Imagine que usted ha sido designado como funcionario público con facultades para disponer el cese de comercialización de un producto defectuoso o para establecer sanciones económicas en casos en los que, se cree, cierta información potencialmente valiosa para los consumidores no fue revelada por el proveedor del producto o servicio. Como funcionario designado, su labor se encuentra bajo el escrutinio público. Advierta, además, que la defensa del consumidor siempre ha sido un tema rentable en términos políticos, por lo que usted debe esperar campañas periodísticas y presión de ciertos grupos que impulsan acciones orientadas a golpear a empresas supuestamente infractoras antes que a educar a los consumidores supuestamente afectados.

Haga su cálculo: si usted de manera equívoca deja de sancionar a una empresa que efectivamente afectó a un consumidor o permite que un producto peligroso o riesgoso permanezca en el mercado, los costos de su error pueden ser gigantescos. Así, es previsible que su labor o, en general, la agencia facultada para defender a los consumidores, sea blanco de ataques importantes.

Piense en el escenario opuesto: imagine que usted sanciona equivocadamente a una empresa inocente u ordena una medida correctiva que implica dejar de comercializar un producto idóneo. Este error afecta a los consumidores al impactar negativamente en la oferta lícita e idónea de un proveedor en el mercado. No obstante, a diferencia del primer escenario, el riesgo político-mediático es bastante más moderado y, por tanto, el costo total derivado del error puede ser percibido como inferior.

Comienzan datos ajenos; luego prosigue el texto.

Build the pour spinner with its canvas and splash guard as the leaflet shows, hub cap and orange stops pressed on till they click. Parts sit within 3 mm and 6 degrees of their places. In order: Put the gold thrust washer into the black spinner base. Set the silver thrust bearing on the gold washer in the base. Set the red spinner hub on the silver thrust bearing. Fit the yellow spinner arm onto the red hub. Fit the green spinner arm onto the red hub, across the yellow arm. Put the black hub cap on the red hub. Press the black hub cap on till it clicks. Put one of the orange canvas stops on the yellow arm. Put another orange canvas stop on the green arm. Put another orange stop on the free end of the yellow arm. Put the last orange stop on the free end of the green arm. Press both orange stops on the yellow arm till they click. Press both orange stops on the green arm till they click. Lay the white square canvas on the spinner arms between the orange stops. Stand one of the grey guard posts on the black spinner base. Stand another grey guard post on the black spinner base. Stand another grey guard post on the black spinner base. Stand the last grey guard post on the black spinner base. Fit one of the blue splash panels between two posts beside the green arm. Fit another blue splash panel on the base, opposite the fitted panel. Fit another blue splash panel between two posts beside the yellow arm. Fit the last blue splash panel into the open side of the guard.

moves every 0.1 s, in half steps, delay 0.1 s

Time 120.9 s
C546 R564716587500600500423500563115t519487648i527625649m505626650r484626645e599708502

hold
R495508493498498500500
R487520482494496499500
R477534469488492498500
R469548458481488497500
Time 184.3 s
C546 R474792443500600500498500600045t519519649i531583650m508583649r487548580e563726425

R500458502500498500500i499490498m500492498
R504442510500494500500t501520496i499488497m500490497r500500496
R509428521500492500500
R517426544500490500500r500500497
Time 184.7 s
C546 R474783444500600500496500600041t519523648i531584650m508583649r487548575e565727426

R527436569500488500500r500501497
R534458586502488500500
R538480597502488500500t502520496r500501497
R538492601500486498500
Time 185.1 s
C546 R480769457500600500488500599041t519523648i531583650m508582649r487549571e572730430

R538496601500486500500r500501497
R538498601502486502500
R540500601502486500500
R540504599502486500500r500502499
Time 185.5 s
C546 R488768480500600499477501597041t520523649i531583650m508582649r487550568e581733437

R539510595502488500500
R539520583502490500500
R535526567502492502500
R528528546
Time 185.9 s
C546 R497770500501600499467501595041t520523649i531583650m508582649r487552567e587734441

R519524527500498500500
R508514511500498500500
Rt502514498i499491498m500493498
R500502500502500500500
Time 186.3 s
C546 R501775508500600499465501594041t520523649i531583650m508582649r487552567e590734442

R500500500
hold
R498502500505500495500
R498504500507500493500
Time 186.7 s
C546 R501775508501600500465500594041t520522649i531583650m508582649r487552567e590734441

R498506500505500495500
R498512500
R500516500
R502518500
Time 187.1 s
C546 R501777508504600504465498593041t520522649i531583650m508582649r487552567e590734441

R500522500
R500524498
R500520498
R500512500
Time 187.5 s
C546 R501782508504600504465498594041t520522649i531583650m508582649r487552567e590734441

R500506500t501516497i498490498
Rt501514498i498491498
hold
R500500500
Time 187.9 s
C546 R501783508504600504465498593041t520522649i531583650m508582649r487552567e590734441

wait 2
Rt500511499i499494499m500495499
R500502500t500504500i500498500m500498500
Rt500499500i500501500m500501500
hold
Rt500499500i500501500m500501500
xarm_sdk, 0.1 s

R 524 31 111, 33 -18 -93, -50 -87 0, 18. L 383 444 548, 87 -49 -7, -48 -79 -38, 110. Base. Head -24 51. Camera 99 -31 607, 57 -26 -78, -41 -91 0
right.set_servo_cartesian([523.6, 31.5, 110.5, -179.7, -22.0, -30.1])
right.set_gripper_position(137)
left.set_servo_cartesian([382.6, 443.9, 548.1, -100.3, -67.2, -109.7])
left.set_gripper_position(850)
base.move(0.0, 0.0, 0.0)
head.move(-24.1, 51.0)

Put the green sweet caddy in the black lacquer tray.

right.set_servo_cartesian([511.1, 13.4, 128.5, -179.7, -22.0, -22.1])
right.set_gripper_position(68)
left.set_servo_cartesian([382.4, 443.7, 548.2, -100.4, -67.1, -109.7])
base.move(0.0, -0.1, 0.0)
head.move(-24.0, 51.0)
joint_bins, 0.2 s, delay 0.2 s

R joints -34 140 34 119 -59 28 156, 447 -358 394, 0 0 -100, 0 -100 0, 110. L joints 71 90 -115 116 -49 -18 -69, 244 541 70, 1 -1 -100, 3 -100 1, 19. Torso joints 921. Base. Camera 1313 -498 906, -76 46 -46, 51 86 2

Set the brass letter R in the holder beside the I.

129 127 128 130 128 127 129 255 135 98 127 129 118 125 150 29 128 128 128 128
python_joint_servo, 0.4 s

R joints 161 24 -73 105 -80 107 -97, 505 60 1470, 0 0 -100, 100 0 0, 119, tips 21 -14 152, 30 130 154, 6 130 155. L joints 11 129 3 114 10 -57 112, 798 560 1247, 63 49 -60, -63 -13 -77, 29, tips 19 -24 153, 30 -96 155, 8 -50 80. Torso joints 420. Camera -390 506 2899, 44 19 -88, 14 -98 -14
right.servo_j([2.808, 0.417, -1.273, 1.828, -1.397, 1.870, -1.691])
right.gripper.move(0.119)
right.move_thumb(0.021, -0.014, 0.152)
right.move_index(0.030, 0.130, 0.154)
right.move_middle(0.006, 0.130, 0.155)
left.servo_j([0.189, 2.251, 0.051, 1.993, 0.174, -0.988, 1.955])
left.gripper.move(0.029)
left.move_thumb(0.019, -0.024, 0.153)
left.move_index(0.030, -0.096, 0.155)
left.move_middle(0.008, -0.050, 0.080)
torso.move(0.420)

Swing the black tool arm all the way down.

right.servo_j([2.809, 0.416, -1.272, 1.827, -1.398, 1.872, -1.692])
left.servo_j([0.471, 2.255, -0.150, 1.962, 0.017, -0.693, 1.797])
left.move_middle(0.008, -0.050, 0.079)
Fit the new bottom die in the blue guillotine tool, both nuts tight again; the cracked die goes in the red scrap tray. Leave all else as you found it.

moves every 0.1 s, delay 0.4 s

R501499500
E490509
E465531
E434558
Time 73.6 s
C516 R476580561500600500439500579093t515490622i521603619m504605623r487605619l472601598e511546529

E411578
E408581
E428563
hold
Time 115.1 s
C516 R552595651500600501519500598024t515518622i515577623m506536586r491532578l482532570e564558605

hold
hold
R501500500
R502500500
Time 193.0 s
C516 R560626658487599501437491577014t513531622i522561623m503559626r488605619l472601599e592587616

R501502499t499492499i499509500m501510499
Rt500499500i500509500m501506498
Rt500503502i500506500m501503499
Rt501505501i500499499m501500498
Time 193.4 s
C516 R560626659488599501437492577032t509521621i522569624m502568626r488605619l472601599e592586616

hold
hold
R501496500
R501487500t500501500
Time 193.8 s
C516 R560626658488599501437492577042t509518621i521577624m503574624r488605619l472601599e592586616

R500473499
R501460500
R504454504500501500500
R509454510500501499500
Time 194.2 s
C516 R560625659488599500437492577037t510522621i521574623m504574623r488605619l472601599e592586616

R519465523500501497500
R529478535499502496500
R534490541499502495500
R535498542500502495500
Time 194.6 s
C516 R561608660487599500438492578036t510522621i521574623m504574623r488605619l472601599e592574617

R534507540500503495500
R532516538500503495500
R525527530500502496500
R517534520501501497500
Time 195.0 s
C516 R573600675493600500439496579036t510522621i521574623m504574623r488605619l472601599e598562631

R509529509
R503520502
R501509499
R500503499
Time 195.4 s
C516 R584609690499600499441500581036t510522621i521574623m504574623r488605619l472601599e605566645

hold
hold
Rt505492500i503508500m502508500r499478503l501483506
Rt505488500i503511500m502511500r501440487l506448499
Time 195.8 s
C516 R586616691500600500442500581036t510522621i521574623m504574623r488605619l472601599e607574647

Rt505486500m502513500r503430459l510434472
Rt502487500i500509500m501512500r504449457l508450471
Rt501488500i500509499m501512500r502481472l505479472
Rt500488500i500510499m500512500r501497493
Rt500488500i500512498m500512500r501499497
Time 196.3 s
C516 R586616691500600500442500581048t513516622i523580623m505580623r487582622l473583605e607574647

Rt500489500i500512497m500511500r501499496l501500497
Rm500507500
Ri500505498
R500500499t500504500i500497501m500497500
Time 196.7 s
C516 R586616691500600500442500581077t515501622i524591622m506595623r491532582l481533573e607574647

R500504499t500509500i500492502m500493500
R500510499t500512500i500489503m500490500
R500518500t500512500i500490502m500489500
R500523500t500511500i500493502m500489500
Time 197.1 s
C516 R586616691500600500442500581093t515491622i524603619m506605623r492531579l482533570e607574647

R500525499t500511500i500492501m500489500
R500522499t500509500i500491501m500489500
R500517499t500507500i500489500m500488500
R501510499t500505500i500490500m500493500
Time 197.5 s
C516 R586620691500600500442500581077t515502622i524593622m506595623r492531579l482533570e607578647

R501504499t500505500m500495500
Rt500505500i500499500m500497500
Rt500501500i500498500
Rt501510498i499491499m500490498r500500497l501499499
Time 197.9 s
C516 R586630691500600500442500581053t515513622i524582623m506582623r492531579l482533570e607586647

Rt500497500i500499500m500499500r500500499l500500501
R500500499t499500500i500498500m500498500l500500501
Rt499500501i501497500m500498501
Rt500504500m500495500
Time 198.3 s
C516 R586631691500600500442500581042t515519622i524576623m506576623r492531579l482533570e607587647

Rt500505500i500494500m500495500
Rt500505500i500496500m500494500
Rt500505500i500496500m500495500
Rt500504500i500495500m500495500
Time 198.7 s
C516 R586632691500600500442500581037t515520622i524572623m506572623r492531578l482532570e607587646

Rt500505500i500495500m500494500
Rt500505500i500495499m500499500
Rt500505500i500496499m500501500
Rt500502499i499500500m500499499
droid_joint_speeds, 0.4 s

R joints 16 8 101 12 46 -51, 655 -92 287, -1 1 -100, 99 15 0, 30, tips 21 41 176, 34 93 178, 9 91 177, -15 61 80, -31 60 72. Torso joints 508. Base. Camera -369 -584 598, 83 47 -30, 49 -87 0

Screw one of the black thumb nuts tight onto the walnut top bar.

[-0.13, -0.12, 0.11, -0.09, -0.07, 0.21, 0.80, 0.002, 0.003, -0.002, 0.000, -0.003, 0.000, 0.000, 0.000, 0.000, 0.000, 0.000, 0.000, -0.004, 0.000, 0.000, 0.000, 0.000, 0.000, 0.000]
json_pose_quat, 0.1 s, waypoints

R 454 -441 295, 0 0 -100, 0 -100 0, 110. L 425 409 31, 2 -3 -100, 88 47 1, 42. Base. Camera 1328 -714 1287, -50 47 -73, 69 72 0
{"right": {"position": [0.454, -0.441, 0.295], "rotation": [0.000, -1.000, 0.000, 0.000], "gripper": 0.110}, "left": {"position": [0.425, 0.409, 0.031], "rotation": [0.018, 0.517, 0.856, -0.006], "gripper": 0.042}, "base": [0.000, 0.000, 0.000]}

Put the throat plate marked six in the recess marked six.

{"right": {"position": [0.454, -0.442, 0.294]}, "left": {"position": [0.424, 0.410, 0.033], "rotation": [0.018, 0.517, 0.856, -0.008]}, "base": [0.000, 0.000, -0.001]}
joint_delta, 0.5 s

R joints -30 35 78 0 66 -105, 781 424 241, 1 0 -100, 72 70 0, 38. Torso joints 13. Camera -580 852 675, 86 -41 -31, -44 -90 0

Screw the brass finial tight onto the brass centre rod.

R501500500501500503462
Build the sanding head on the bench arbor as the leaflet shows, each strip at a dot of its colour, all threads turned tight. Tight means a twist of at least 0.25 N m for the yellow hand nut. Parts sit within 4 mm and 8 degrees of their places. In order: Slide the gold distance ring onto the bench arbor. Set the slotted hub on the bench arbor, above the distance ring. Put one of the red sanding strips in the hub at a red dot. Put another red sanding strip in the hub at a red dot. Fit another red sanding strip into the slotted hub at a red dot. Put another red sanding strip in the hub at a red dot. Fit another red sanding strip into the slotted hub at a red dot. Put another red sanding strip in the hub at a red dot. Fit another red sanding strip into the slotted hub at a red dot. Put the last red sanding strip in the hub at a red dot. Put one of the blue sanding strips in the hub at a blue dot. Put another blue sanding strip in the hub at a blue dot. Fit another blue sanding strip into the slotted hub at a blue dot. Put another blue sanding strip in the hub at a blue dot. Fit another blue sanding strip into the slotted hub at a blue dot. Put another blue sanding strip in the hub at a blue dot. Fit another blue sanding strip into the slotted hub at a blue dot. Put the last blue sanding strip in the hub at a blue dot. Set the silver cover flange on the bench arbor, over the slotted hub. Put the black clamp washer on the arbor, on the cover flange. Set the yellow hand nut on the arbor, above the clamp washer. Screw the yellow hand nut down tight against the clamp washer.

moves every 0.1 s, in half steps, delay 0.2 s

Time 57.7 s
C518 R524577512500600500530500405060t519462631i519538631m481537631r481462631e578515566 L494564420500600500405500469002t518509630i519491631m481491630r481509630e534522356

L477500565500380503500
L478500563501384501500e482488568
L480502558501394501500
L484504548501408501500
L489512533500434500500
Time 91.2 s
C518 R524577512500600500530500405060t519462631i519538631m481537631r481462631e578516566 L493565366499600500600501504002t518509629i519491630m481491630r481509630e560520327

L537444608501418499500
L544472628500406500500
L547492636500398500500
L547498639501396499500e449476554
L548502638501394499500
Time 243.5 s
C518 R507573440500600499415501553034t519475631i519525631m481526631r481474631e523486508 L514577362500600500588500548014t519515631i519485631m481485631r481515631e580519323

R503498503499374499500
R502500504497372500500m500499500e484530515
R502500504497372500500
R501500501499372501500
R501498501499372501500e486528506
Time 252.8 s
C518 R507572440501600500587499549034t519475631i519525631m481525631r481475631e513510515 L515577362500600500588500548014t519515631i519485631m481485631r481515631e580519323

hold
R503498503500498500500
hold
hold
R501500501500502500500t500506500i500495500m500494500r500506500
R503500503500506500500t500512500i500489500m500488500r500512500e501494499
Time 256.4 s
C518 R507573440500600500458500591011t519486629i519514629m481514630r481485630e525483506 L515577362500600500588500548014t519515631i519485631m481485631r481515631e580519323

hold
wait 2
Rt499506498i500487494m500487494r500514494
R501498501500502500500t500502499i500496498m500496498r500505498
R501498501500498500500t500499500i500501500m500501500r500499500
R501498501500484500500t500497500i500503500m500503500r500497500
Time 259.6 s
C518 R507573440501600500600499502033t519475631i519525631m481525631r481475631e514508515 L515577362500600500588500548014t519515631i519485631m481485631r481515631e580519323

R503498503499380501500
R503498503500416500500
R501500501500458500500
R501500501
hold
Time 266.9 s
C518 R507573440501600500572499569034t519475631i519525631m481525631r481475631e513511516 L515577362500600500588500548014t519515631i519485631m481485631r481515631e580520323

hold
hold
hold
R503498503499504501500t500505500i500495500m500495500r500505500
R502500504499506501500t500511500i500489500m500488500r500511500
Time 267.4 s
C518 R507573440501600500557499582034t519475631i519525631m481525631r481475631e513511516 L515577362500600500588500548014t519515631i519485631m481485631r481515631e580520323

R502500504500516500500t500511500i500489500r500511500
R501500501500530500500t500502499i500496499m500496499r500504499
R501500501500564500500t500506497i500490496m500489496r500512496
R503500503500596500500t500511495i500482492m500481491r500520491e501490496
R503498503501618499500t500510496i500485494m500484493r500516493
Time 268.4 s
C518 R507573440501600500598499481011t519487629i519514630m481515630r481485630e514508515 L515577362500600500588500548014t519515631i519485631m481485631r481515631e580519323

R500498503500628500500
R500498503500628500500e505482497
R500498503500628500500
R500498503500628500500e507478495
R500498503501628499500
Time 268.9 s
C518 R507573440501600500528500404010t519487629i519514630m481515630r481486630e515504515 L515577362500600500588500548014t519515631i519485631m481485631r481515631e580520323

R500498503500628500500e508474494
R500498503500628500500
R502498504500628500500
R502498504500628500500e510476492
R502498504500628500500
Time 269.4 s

Los funcionarios públicos maximizan su bienestar de la misma forma que el resto de los mortales. Es previsible, entonces, que éstos traten de reducir el riesgo de asumir costos políticos. Esta situación explica el porqué existe asimetría respecto de las consecuencias derivadas del error regulatorio. Si una agencia sanciona al proveedor inocente o exonera de responsabilidad al proveedor responsable, estamos ante errores en la decisión regulatoria (en ambos casos). No obstante, una agencia reguladora interesada en minimizar los costos políticos de su supervisión en el mercado, tenderá a errar más del lado de la sanción al inocente.

El error responde, en alguna medida, a la gran complejidad que importa determinar si un producto es realmente seguro o no; o si es idóneo o no lo es. La regla debiera ser que, salvo que se encuentre fehacientemente acreditado el defecto imputado a un proveedor y sea claro que el defecto es atribuible al accionar de éste, la autoridad debe abstenerse de ejercer su facultad sancionadora. Sin embargo, lo expuesto en líneas precedentes podría explicar una tendencia de las autoridades a orientarse a la sanción o persecución en lugar de a la exoneración de responsabilidad. De hecho,  la asimetría apuntada podría traducirse en una reducción de los incentivos de las autoridades por incurrir en costos de dilucidación adecuada de los casos.

La autoridad siempre estará bajo el escrutinio público. Es por eso que el funcionario tiene una enorme responsabilidad en tratar de, en lo posible, inmunizarse del ruido de los sectores interesados –cualquiera que sea éste- y orientarse a la conducción de un análisis técnico y serio. La jurisprudencia en materia de protección al consumidor en ciertos casos recientes –por ejemplo, el criterio sobre venta ad corpus en contratos de consumo, entre otros tantos temas- parece ser expresión de una visión sesgada de lo que representa implementar medidas en defensa del consumidor. Tratar de resolver técnicamente un caso es diametralmente distinto a proceder midiendo la popularidad potencial de nuestra decisión.